From the Publisher: Far Away Like a Runaway Balloon – The Star Turns 11

Photo: DarkDwarf. CC-BY-ND

What they don’t understand about birthdays and what they never tell you is that when you’re eleven, you’re also ten, and nine, and eight, and seven, and six, and five, and four, and three, and two, and one. And when you wake up on your eleventh birthday you expect to feel eleven, but you don’t.You open your eyes and everything’s just like yesterday, only it’s todayAnd you don’t feel eleven at all. You feel like you’re still ten. And you are—underneath the year that makes you eleven.

Sandra Cisneros

2022 opened with me in the middle of a new wave of the pandemic, being enlisted to curate three music shows for the Wayward Music Series at the Good Shepherd Center in Wallingford, and even performing in a show myself that January, wondering if anyone would show for any of the events, despite COVID-19 protocols being in place. The year closed with me being asked when I was going to travel overseas again.

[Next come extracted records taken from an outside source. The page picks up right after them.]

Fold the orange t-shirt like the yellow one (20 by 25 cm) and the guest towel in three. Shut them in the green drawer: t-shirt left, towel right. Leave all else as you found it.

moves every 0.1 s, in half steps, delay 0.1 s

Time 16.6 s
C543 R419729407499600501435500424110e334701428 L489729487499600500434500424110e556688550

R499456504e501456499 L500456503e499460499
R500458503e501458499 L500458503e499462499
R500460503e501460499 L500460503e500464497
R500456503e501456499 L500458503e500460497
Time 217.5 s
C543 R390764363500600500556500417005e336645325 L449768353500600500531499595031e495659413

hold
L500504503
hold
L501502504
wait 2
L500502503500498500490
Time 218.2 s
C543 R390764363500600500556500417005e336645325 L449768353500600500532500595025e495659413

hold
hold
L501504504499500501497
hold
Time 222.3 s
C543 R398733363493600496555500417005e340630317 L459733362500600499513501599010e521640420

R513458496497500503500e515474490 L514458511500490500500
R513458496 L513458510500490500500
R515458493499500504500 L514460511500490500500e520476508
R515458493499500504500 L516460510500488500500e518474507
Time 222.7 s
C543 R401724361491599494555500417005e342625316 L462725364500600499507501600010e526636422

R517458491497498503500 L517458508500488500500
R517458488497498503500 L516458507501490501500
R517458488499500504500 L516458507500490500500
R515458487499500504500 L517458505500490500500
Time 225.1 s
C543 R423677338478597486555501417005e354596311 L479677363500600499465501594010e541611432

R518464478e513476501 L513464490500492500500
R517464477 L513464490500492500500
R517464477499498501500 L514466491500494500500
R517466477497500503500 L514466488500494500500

The country around me seems to have followed along that path, too: asking itself in January what could be done on the home front with creativity, and deciding in December that the world still contained an awful lot of mystery and needed to be met with respect rather than abject fear.

Yet strangely, as I’ve discovered while publishing The Seattle Star these past 11 years, the world has always been more open to us than the home front. Poets from India, Ireland, Turkey, Australia, Scotland, England, and China seek us out; Seattle poets rarely submit anything. The same goes for fiction. 95% of submissions come from outside of Seattle. British and South African radio dramatists have asked after us frequently; American radio producers prefer to ignore our existence or form Twitter mobs talking about how their white middle class bourgeois generic radio ought to be immune to my very not-white, non-bourgeois, non-generic “punching down” at their efforts. And so on.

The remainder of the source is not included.